A linguagem que o enlutado por suicídio aprende

A linguagem que o enlutado por suicídio aprende

Nesse ano de 2025, em 5 de novembro, completarei 18 anos vivendo o luto por suicídio do meu irmão Zoltán que morreu em 5 de novembro de 2007.

Quando minha vida de sobrevivente enlutada por suicídio começou, era uma época diferente. Sem esse domínio de redes sociais, sem Setembro Amarelo, sem grupos de apoio online e sem o uso do termo “posvenção” no Brasil. O próprio tema do suicídio era um grande tabu (ainda hoje é, mas menos…) e o luto por suicídio também.

Assim que ocorre um suicídio na família, ou com pessoas próximas, começa o luto de dezenas de pessoas (alguns estudos estimam até 135 pessoas), os chamados sobreviventes enlutados por suicídio. O luto por suicídio é uma experiência única e cheia de desafios.

O enlutado por suicídio rapidamente percebe que seu luto é diferente de outros lutos. Existe um silêncio envolvendo esse luto. Muitas pessoas se afastam ou evitam falar sobre quem morreu, inclusive dentro da própria família do enlutado.

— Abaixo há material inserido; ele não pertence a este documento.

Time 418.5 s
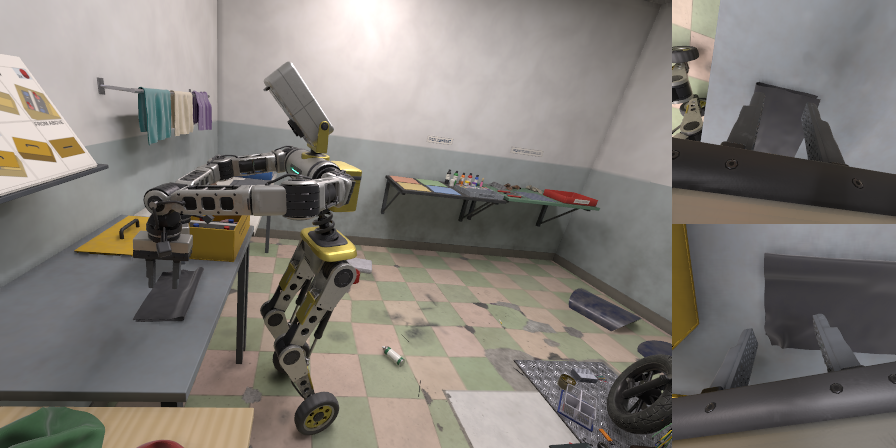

Além disso, o enlutado, que antes ele mesmo não pensava no assunto do suicídio, percebe como o jornalismo e a mídia tratam esse assunto de forma diferente. As mídias omitem, por exemplo, a causa da morte de pessoas famosas na maioria dos casos em que a morte ocorre por suicídio. E mais ainda, quando as mídias são conscientes, omitem as metodologias usadas.

Na verdade, aos poucos o enlutado por suicídio aprende uma nova forma de se expressar, aprende novas palavras, aprende a falar sobre suicídio e sobre seu luto por suicídio.

Logo de cara, o enlutado aprende que, na verdade, ele é um sobrevivente enlutado por suicídio, não é “apenas” um “simples” enlutado. Porque a vida nunca mais será a mesma. Existiu uma vida antes do impacto do suicídio e começa uma nova vida se adaptando a esse impacto, como uma sobrevivência mesmo.

O sobrevivente enlutado aprende também que ele faz parte do grupo cuidado por ações de posvenção, que engloba todas as atividades voltadas exclusivamente para cuidar dessa forma de luto.

O sobrevivente aprende também como deve falar sobre essa forma de morte. Termos como “morreu de suicídio” devem ser usados em vez de “cometeu suicídio”. A diferença é sutil, mas no primeiro caso deixamos claro que o suicídio é apenas uma forma de morte e não culpamos quem morreu, por entender que a ação é o resultado de muito sofrimento.

Parece mesmo uma linguagem nova e que acompanha essa vida nova onde o enlutado caiu sem querer.

Essa nova forma de falar também tem suas dificuldades e seus altos e baixos. Muitas vezes nos pegamos ainda “escorregando” e falando “cometeu”, em vez de “morreu”, e por vezes nos culpamos por esse erro.

Outras vezes sentimos raiva ao ver que alguém próximo de nós, mesmo sabendo do nosso luto, continua falando o “cometeu”. Não é fácil se acostumar com uma nova linguagem e usar ela corretamente sempre.

Como tudo no nosso luto por suicídio, seguimos um dia de cada vez, aprendendo ao longo dessa nova vida.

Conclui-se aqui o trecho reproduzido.